Jowett begins in the 19th Century with the end of European rule and the bloody civil and transnational wars that shook the continent. Some of them spilled over into the next century. Jowett moves on to the plethora of wars that erupted in the first two decades of the Twentieth Century, with Liberals fighting Conservatives in Colombia, a Secession movement in Bolivia, wars between nations, rebellion in Venezuala, civil wars in Uruguay, Honduras, Paraguay, and the Dominican Republic. Ecuador and Costa Rica also endured armed conflicts. Most of these wars were characterized by small and poorly equipped armies and a general shaking out of political power and border realignment. Running through the second decade and on to 1929 was the Mexican Revolution to which Jowett devotes two chapters, there being so much activity going on in separate phases.

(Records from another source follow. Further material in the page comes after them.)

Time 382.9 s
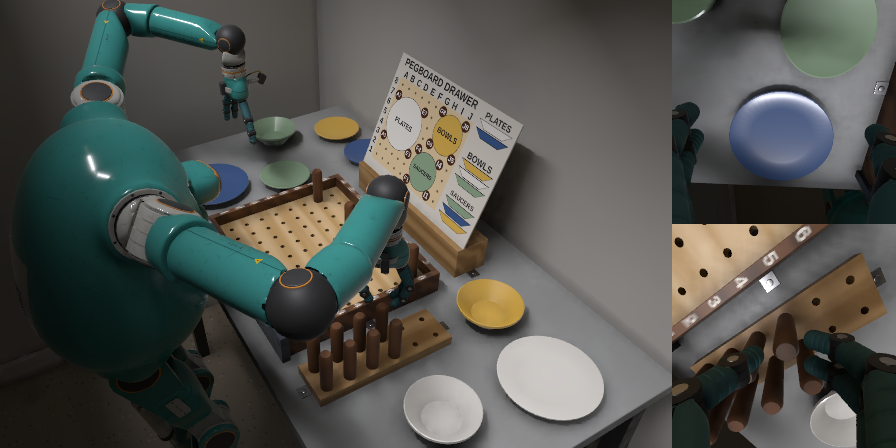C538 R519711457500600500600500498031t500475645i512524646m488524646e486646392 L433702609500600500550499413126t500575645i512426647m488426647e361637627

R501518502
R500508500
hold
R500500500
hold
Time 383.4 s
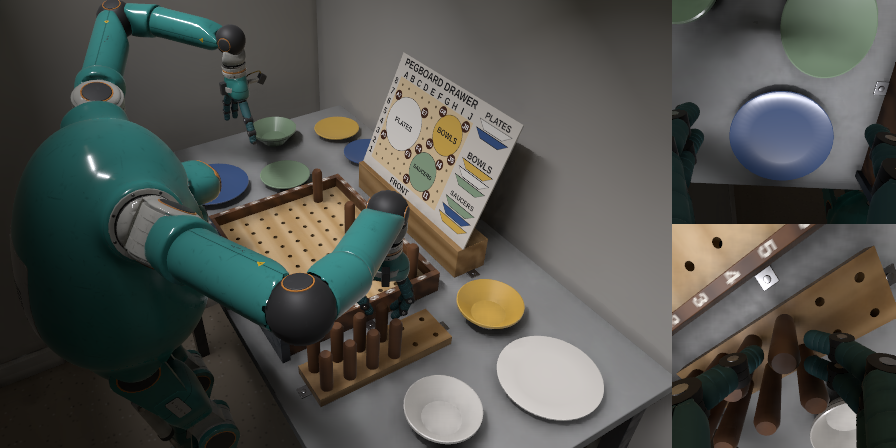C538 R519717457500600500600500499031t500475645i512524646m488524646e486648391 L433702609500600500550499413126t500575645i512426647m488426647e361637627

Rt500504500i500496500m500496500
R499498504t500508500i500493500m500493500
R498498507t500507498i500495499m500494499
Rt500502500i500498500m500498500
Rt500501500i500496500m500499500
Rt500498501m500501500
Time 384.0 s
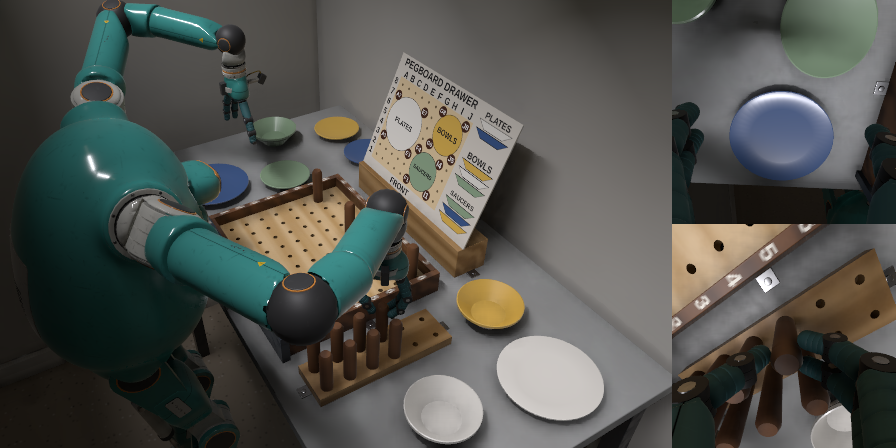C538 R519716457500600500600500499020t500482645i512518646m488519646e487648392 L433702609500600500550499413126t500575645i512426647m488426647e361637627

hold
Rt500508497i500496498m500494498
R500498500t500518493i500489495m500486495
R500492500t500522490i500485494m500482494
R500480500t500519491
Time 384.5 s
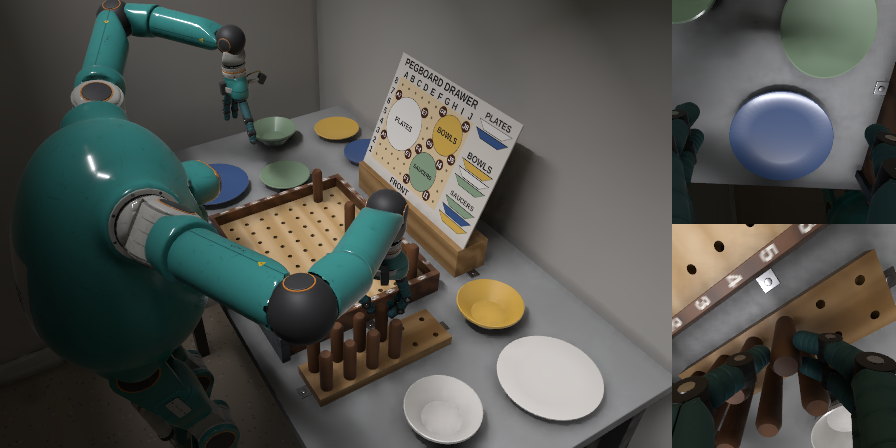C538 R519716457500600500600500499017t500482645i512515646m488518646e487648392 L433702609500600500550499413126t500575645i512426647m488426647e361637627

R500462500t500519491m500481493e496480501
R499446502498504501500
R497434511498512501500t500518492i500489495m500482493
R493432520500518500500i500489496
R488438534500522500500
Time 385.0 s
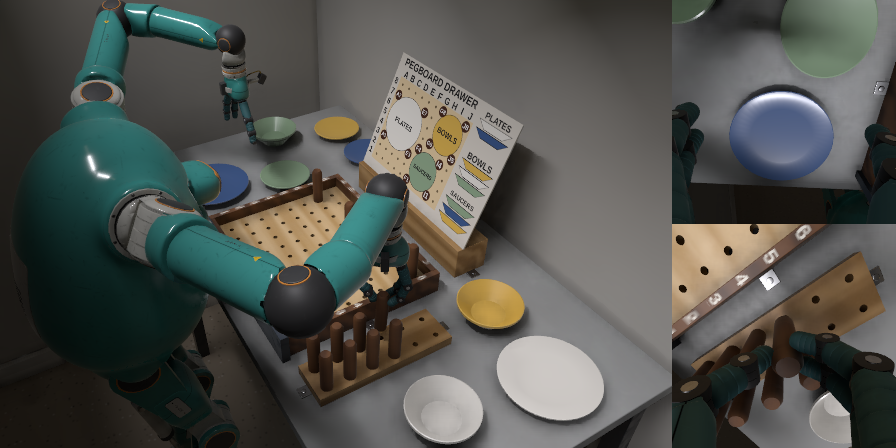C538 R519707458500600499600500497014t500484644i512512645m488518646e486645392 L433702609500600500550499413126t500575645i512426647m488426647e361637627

World War I barely touched Latin America, which was just as well because they were too busy fighting each other, and that continued, giving a new meaning to the Roaring Twenties. The Honduran Civil War ended in 1920, then Costa Rica and Panama kicked off the Coto War in 1921. Paraguay fell into Civil War the following year, then another Civil War erupted in Honduras in 1924. Nicaragua too fell into civil war in 1926 which descended into the Sandino Rebellion that lasted until 1933. Venezuela’s sadistic dictator Juan Vincente Gomez overcame a series of rebellions in 1929. Then there was Brazil where revolutions came along like buses between 1922 and 1938, and worthy of a large chapter on its own.

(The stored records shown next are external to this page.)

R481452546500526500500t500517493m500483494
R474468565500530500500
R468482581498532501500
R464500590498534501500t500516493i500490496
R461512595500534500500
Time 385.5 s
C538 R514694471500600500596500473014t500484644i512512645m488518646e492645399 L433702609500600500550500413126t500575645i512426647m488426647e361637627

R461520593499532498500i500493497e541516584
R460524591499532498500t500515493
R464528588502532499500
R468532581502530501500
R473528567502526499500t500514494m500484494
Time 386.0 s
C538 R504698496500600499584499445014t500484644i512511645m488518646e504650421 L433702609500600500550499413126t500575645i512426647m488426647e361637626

Jowett deviates into US involvement in various conflicts, most notably Mexico, before returning to his chronological narrative with the Chaco War from 1932-1935 between Paraguay and Bolivia. We now see more warplanes and tanks entering the combat zones. The 1930s was the decade of coups in Argentina then Chile; Ecuador fell into civil war; and Cuba, Uruguay, and El Salvador suffered revolts. The mass ideologies of communism and fascism entered the frame. The decade ended with another rebellion in Mexico. Running through the 1930s were disputes over borders deep in the Amazon jungle between Colombia and Peru, and Peru and Ecuador who fought it out in 1941. World War II saw most Latin American countries support the US, though only Brazil offered ground support. Normal service resumed after the world war with civil war in Paraguay, the Dominican Republic and Costa Rica. A decade of war broke out in Colombia in 1948, though that country sent a force to help in Korea where it performed well. The 1950s was the decade of revolution. Puerto Rico, Bolivia, Guatemala, and, of course, Cuba. That island featured in the Bay of Pigs operation in 1961, but that decade also saw civil war in the Dominican Republic and various left-wing rebel movements, the most famous being Che Geuvara’s doomed effort in Bolivia.
There is a lot fighting to cover in Liberty or Death Latin American Conflicts and Jowett does a very good job of squeezing it all in to 352 pages. His text is clean if unexceptional with solid explanations of what went on in turbulent and often confusing times. There are also useful colour maps and many monochrome photographs but, surprisingly for an Osprey book, very few colour plates of uniforms. A useful bibliography is added for more in-depth research for those who want to dive into a fascinating but neglected theatre of almost constant warfare. 8/10.